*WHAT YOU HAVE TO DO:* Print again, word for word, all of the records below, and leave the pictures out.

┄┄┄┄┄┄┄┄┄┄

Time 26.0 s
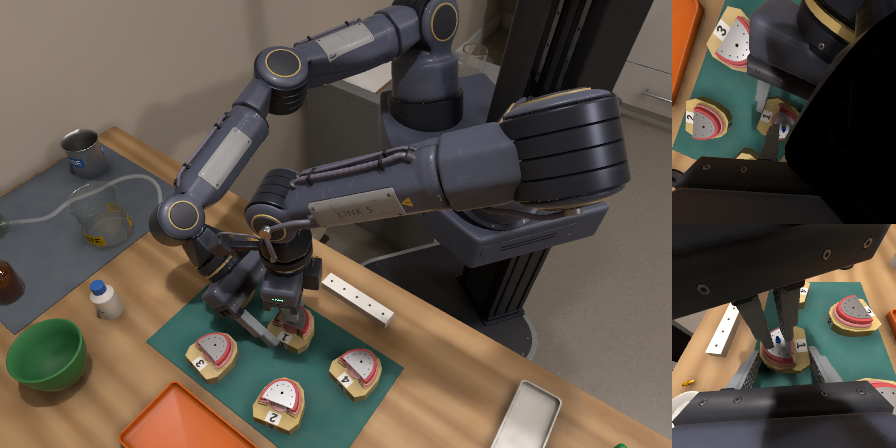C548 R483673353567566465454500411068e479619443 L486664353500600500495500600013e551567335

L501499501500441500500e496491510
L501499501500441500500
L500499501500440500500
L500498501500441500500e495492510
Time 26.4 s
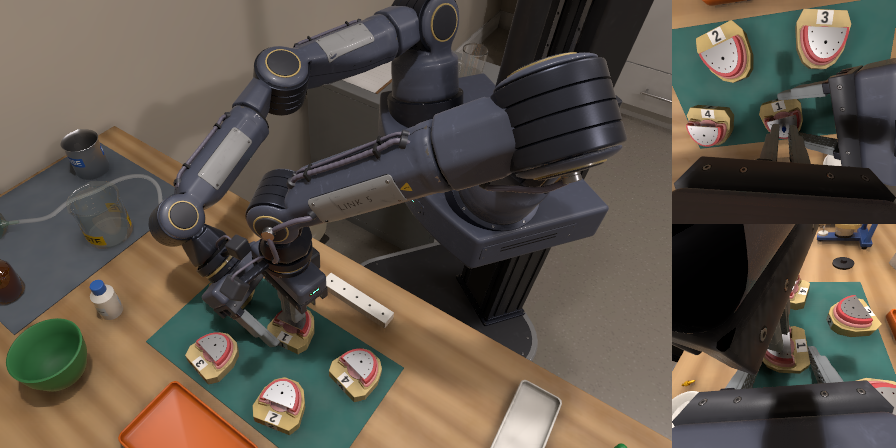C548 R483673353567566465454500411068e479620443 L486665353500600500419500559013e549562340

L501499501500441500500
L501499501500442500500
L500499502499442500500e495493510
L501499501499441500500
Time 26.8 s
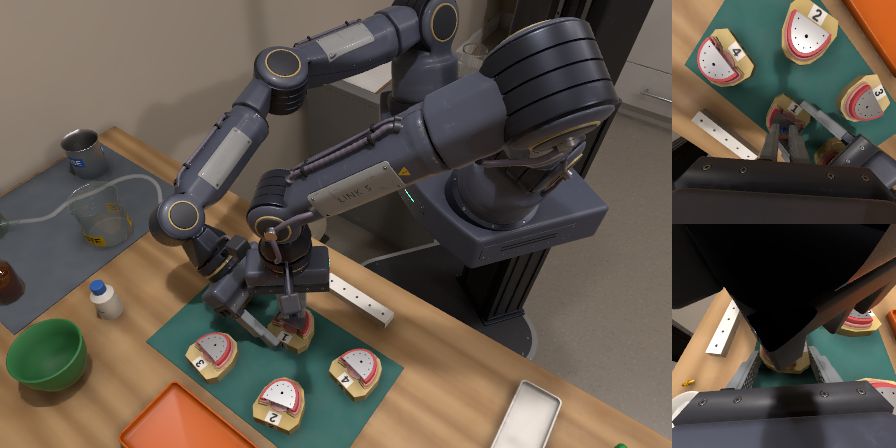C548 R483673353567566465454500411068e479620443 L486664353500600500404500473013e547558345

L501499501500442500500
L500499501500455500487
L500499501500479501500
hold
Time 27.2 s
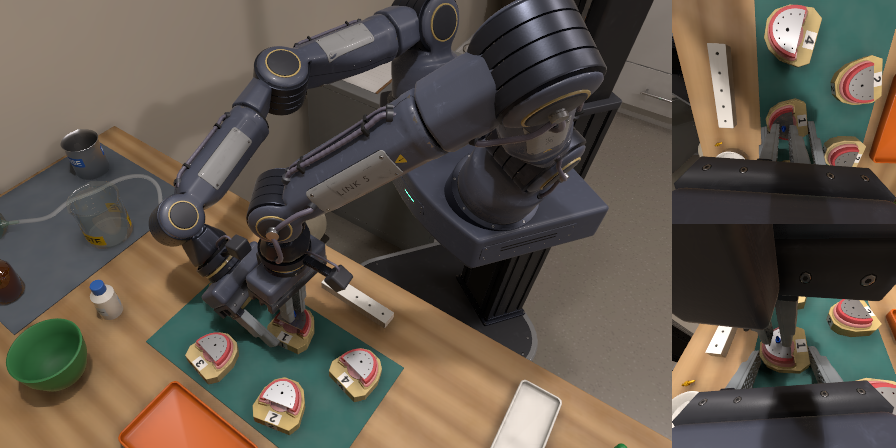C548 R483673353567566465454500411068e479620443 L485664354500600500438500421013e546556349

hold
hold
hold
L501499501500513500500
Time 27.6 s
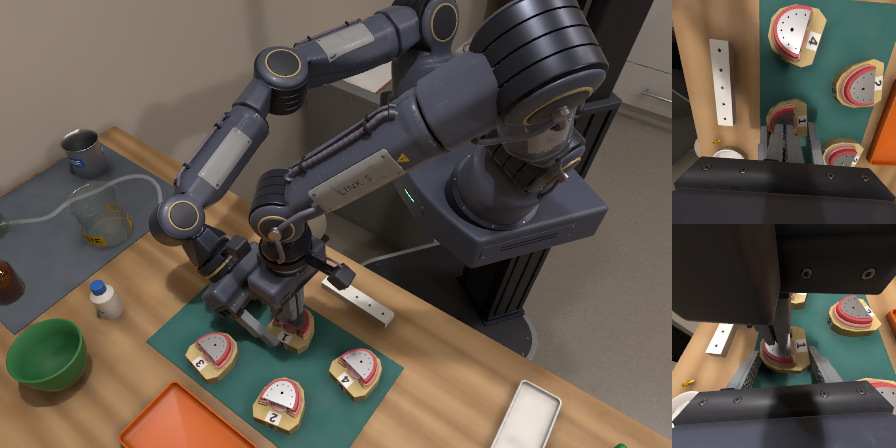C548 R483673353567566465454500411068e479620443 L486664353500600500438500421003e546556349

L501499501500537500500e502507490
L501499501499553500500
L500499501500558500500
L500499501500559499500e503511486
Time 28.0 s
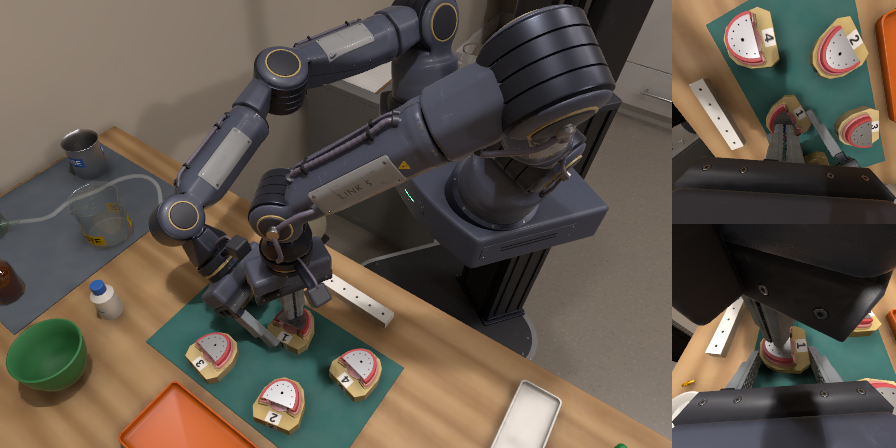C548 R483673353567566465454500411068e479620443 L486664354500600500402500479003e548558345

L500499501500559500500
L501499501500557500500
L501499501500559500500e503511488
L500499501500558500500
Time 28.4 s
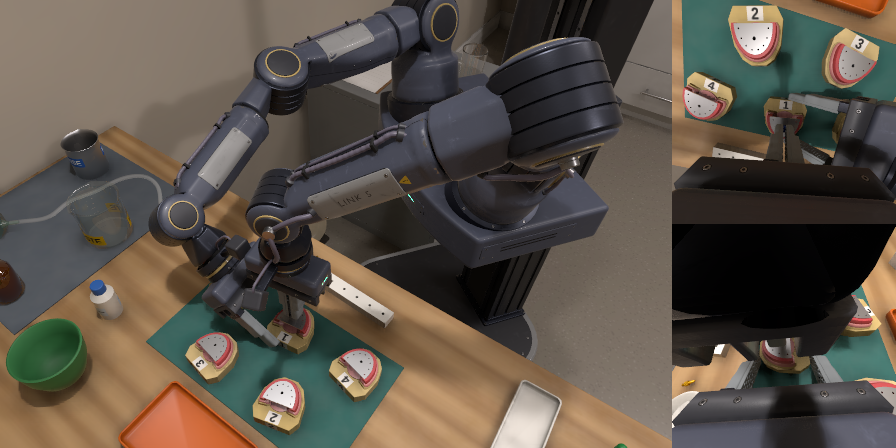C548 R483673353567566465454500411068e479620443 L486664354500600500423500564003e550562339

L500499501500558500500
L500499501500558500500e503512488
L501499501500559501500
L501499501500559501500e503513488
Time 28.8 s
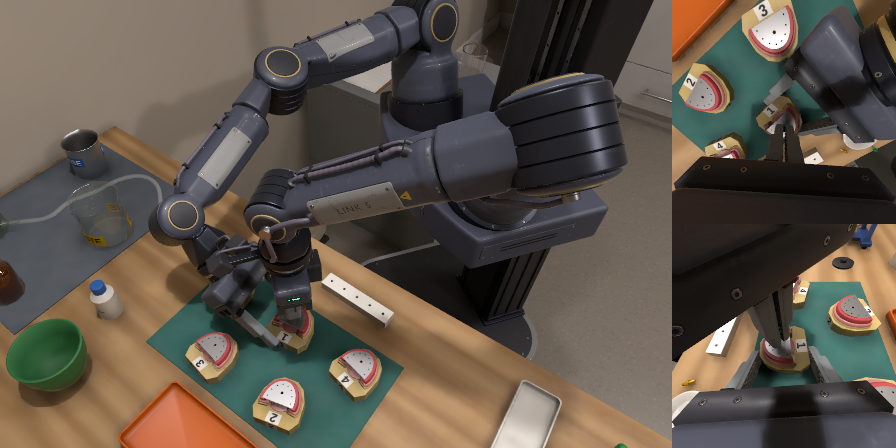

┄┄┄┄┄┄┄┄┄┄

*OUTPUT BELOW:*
Time 26.0 s
C548 R483673353567566465454500411068e479619443 L486664353500600500495500600013e551567335

L501499501500441500500e496491510
L501499501500441500500
L500499501500440500500
L500498501500441500500e495492510
Time 26.4 s
C548 R483673353567566465454500411068e479620443 L486665353500600500419500559013e549562340

L501499501500441500500
L501499501500442500500
L500499502499442500500e495493510
L501499501499441500500
Time 26.8 s
C548 R483673353567566465454500411068e479620443 L486664353500600500404500473013e547558345

L501499501500442500500
L500499501500455500487
L500499501500479501500
hold
Time 27.2 s
C548 R483673353567566465454500411068e479620443 L485664354500600500438500421013e546556349

hold
hold
hold
L501499501500513500500
Time 27.6 s
C548 R483673353567566465454500411068e479620443 L486664353500600500438500421003e546556349

L501499501500537500500e502507490
L501499501499553500500
L500499501500558500500
L500499501500559499500e503511486
Time 28.0 s
C548 R483673353567566465454500411068e479620443 L486664354500600500402500479003e548558345

L500499501500559500500
L501499501500557500500
L501499501500559500500e503511488
L500499501500558500500
Time 28.4 s
C548 R483673353567566465454500411068e479620443 L486664354500600500423500564003e550562339

L500499501500558500500
L500499501500558500500e503512488
L501499501500559501500
L501499501500559501500e503513488
Time 28.8 s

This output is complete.